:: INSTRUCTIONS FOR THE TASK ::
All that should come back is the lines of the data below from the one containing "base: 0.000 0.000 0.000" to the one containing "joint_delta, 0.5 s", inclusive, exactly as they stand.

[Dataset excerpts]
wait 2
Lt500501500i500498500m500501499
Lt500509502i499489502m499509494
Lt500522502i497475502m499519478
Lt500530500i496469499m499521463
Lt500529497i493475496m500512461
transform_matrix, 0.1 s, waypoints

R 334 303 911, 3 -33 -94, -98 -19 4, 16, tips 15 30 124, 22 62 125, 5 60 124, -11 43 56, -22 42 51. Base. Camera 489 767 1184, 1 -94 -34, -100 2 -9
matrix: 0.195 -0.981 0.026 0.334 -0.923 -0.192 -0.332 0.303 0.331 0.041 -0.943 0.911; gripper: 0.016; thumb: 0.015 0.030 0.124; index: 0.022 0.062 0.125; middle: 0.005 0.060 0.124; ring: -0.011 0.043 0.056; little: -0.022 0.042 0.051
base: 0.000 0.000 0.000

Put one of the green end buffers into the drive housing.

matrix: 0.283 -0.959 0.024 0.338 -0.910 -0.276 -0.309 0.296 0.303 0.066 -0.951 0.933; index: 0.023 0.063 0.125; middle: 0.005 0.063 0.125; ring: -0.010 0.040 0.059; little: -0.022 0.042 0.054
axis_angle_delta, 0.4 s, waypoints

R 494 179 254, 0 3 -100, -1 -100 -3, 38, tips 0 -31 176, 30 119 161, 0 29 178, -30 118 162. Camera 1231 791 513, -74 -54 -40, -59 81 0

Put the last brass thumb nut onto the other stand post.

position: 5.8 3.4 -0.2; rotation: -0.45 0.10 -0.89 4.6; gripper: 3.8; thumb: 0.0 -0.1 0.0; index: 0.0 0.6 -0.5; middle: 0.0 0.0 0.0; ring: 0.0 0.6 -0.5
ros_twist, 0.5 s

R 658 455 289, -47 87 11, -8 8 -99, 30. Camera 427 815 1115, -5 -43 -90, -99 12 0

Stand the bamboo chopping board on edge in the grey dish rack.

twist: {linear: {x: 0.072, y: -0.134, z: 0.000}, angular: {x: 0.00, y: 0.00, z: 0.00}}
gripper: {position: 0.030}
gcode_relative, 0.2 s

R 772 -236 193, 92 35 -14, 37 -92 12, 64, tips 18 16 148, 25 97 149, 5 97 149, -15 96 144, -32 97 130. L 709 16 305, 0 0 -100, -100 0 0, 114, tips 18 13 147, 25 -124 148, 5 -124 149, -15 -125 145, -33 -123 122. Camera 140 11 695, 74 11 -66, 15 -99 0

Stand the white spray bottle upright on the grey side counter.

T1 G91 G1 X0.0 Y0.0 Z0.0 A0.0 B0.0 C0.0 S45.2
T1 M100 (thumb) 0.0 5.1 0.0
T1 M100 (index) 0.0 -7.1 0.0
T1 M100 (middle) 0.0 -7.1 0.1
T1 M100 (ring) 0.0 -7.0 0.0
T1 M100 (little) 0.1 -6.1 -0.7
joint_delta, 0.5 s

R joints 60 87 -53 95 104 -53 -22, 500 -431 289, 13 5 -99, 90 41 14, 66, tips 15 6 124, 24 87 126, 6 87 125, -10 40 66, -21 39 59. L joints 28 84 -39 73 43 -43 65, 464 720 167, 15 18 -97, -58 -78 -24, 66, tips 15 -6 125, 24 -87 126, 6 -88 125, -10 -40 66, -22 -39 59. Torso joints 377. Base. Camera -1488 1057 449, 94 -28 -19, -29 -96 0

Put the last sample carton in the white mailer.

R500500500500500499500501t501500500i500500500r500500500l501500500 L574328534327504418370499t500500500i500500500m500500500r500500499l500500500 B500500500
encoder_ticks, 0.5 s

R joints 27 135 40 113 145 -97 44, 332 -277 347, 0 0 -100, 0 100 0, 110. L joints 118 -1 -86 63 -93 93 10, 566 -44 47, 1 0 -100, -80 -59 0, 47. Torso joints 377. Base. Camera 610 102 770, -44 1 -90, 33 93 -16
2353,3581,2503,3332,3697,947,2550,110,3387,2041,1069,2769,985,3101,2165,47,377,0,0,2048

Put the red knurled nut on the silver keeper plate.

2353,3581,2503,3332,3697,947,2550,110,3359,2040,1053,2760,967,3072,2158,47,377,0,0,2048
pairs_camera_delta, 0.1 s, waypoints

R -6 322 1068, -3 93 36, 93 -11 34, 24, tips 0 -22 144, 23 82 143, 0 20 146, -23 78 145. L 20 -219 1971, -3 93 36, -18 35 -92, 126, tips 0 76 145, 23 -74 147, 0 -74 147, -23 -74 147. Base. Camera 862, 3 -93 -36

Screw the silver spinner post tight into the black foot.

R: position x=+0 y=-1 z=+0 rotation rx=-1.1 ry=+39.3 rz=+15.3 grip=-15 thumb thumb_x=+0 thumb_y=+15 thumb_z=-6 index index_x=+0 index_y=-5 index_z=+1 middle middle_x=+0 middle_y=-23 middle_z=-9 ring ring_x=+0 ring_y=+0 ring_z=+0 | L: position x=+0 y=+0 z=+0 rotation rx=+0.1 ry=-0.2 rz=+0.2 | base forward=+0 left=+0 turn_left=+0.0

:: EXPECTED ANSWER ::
base: 0.000 0.000 0.000

Put one of the green end buffers into the drive housing.

matrix: 0.283 -0.959 0.024 0.338 -0.910 -0.276 -0.309 0.296 0.303 0.066 -0.951 0.933; index: 0.023 0.063 0.125; middle: 0.005 0.063 0.125; ring: -0.010 0.040 0.059; little: -0.022 0.042 0.054
axis_angle_delta, 0.4 s, waypoints

R 494 179 254, 0 3 -100, -1 -100 -3, 38, tips 0 -31 176, 30 119 161, 0 29 178, -30 118 162. Camera 1231 791 513, -74 -54 -40, -59 81 0

Put the last brass thumb nut onto the other stand post.

position: 5.8 3.4 -0.2; rotation: -0.45 0.10 -0.89 4.6; gripper: 3.8; thumb: 0.0 -0.1 0.0; index: 0.0 0.6 -0.5; middle: 0.0 0.0 0.0; ring: 0.0 0.6 -0.5
ros_twist, 0.5 s

R 658 455 289, -47 87 11, -8 8 -99, 30. Camera 427 815 1115, -5 -43 -90, -99 12 0

Stand the bamboo chopping board on edge in the grey dish rack.

twist: {linear: {x: 0.072, y: -0.134, z: 0.000}, angular: {x: 0.00, y: 0.00, z: 0.00}}
gripper: {position: 0.030}
gcode_relative, 0.2 s

R 772 -236 193, 92 35 -14, 37 -92 12, 64, tips 18 16 148, 25 97 149, 5 97 149, -15 96 144, -32 97 130. L 709 16 305, 0 0 -100, -100 0 0, 114, tips 18 13 147, 25 -124 148, 5 -124 149, -15 -125 145, -33 -123 122. Camera 140 11 695, 74 11 -66, 15 -99 0

Stand the white spray bottle upright on the grey side counter.

T1 G91 G1 X0.0 Y0.0 Z0.0 A0.0 B0.0 C0.0 S45.2
T1 M100 (thumb) 0.0 5.1 0.0
T1 M100 (index) 0.0 -7.1 0.0
T1 M100 (middle) 0.0 -7.1 0.1
T1 M100 (ring) 0.0 -7.0 0.0
T1 M100 (little) 0.1 -6.1 -0.7
joint_delta, 0.5 s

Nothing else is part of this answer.